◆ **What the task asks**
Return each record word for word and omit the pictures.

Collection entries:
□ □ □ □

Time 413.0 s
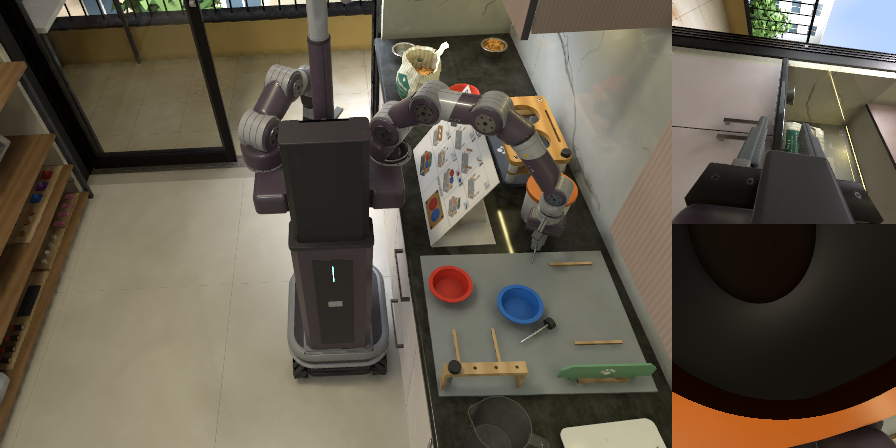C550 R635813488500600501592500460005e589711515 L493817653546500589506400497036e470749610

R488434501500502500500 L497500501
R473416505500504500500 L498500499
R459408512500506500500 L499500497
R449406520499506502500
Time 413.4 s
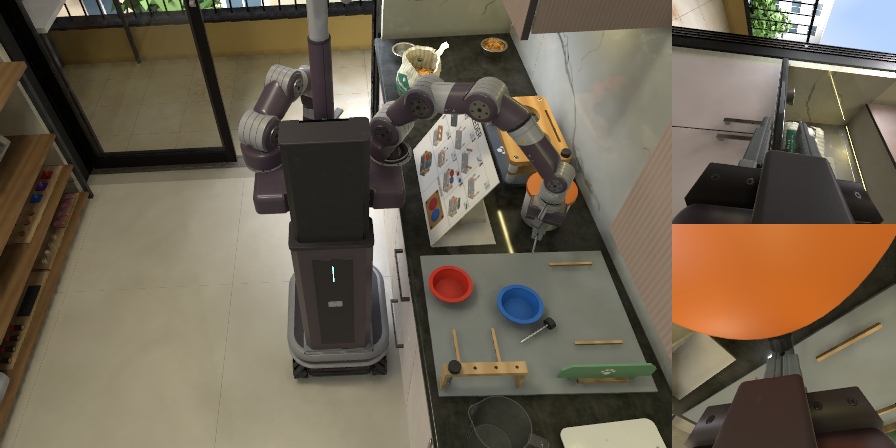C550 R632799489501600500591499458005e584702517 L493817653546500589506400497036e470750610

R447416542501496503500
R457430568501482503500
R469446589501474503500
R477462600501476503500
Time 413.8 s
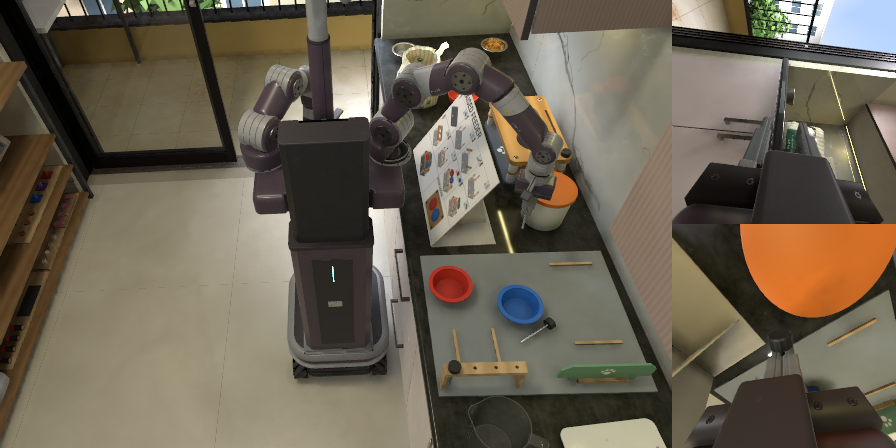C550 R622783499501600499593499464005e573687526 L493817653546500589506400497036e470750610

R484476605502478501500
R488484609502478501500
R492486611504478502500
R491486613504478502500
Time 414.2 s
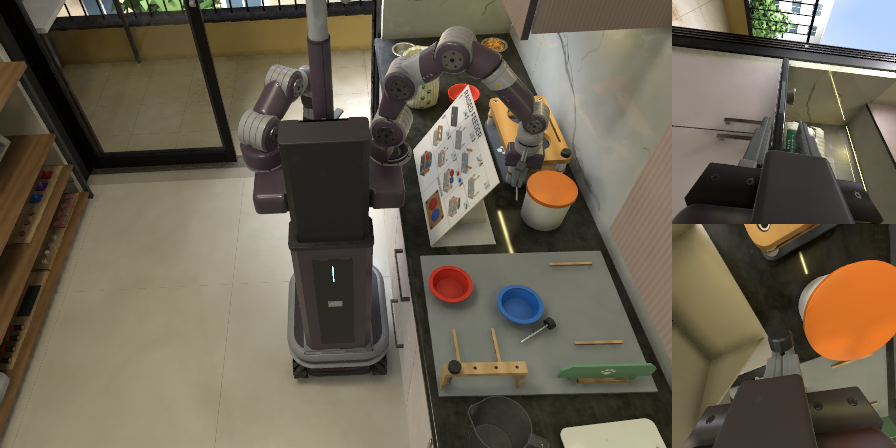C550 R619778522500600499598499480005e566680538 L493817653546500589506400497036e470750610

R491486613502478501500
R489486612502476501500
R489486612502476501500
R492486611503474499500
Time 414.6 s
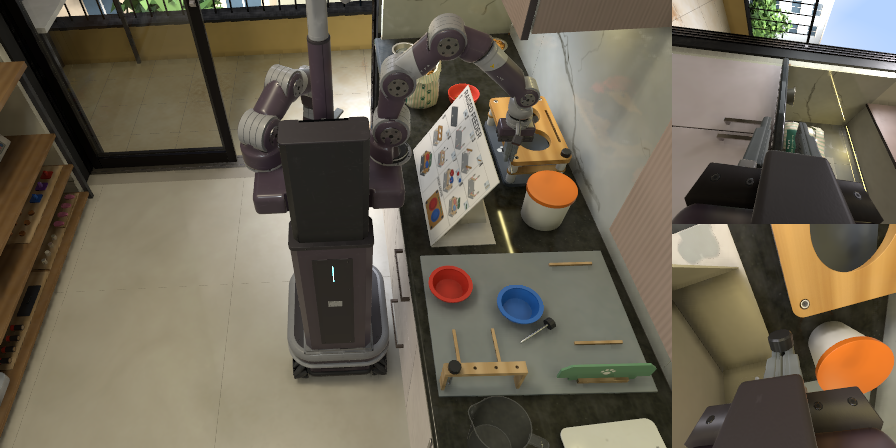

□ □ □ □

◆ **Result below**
Time 413.0 s
C550 R635813488500600501592500460005e589711515 L493817653546500589506400497036e470749610

R488434501500502500500 L497500501
R473416505500504500500 L498500499
R459408512500506500500 L499500497
R449406520499506502500
Time 413.4 s
C550 R632799489501600500591499458005e584702517 L493817653546500589506400497036e470750610

R447416542501496503500
R457430568501482503500
R469446589501474503500
R477462600501476503500
Time 413.8 s
C550 R622783499501600499593499464005e573687526 L493817653546500589506400497036e470750610

R484476605502478501500
R488484609502478501500
R492486611504478502500
R491486613504478502500
Time 414.2 s
C550 R619778522500600499598499480005e566680538 L493817653546500589506400497036e470750610

R491486613502478501500
R489486612502476501500
R489486612502476501500
R492486611503474499500
Time 414.6 s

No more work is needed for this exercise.